The new 3G Apple iPhone can now add saving lives to its extensive list of features. Dr. Ross Mitchell, a newly appointed industry chair in medical imaging informatics at the University of Calgary is working to let doctors use their phones to diagnose patients faster.
Currently, doctors must be at a $100,000 workstation to see 3D MRIs or scans of patient’s organs. Mitchell succeeded a year and a half ago in building a server that does the same work as these stations and then sends the images in real time to a laptop. Now his team of research associates and graduate students have programmed similar software for iPhones.

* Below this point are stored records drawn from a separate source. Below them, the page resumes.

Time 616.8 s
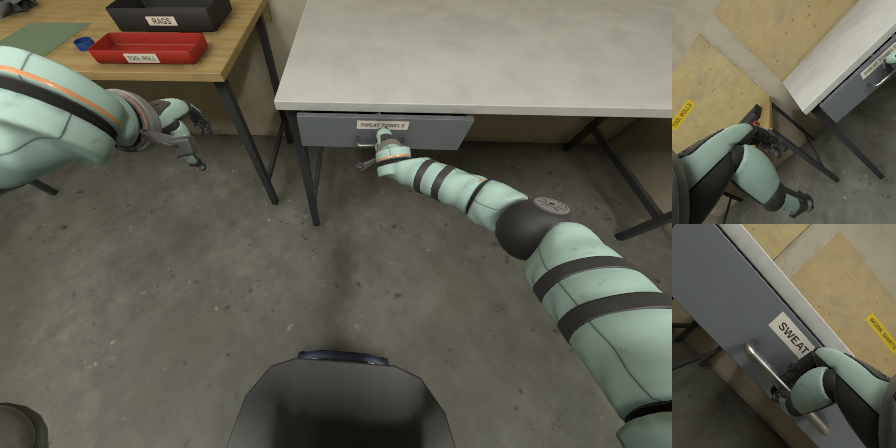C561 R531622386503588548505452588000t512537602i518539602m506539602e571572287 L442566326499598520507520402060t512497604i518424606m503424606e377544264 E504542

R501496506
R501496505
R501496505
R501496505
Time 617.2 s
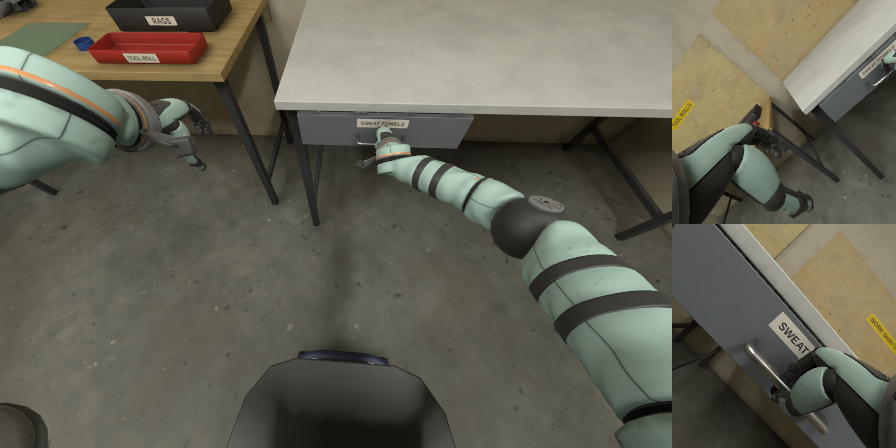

“We ran into a problem one day with a woman who was being treated for stroke in the emergency department at Foothills and it took too long to get 3D reconstructions of the blood vessels in her brain,” he said. “As part of the iCORE chair, I got one of these servers in my lab and we wondered, ‘If it can drive a web browser, I wonder if it can drive the new iPhone 3G.’”
Mitchell and his server project are funded by Informatics Circle of Research Excellence, Calgary Scientific Inc. and the U of C. iCORE, founded by the Government of Alberta to fund 31 research chairs, contributed $750,000 and has helped raise more.
“Mitchell is in a position where he can take computer science and turn it into something of commercial value with his partners at Calgary Scientific,” said iCORE president Dr. Randy Goebel. “He’s an instance of someone who has been able to create things in a laboratory and clinical setting that actually make a difference in reality.”
iCORE has committed $80 million in the last 10 years to public research. Calgary Scientific provided $1 million and the U of C $375,000 to Mitchell.
After the server was up, making it iPhone compatible was relatively inexpensive. Senior research associate Mark Simpson wrote most of the software.
“It was about two months of work compressed into four weeks, a lot of late nights,” he said, pointing out the phone could just barely run the complex program. “Right now they have to transport the patient to the machine or they just don’t show the patient the scan, but with this, the doctor can take the scan right to the patient bedside and show them.”
Mitchell ensured patients that no personal information would be saved on the phones and very strict security protocols were followed.
“Some of [the physicians] came to me and said it could be equivalent to the stethoscope, something they all carry in their pocket,” he said. “It just gives them easy access to critical data wherever and whenever they want.”
Mitchell explained the switch from conventional processors to graphics cards in the server will make the technology more accessible. Some of the workstations will be replaced with servers that run on $200 to $600 graphics cards.
“The gaming industry is a multi-billion dollar industry and that’s where millions of dollars go into the development of the gaming cards,” said Mitchell. “We’re leveraging this inexpensive and ubiquitous computing power and trying to use it for medical purposes rather than just first-person shooters.”
Simpson’s next project involves virtual biospying, which would allow doctors to use scans to diagnose cancers instead of more invasive procedures.
“Every time you drill a hole into somebody there are complications like infection,” he said. “My grandmother had a stroke, my father had cancer and these things help people. I’m just trying to make things a little bit better.”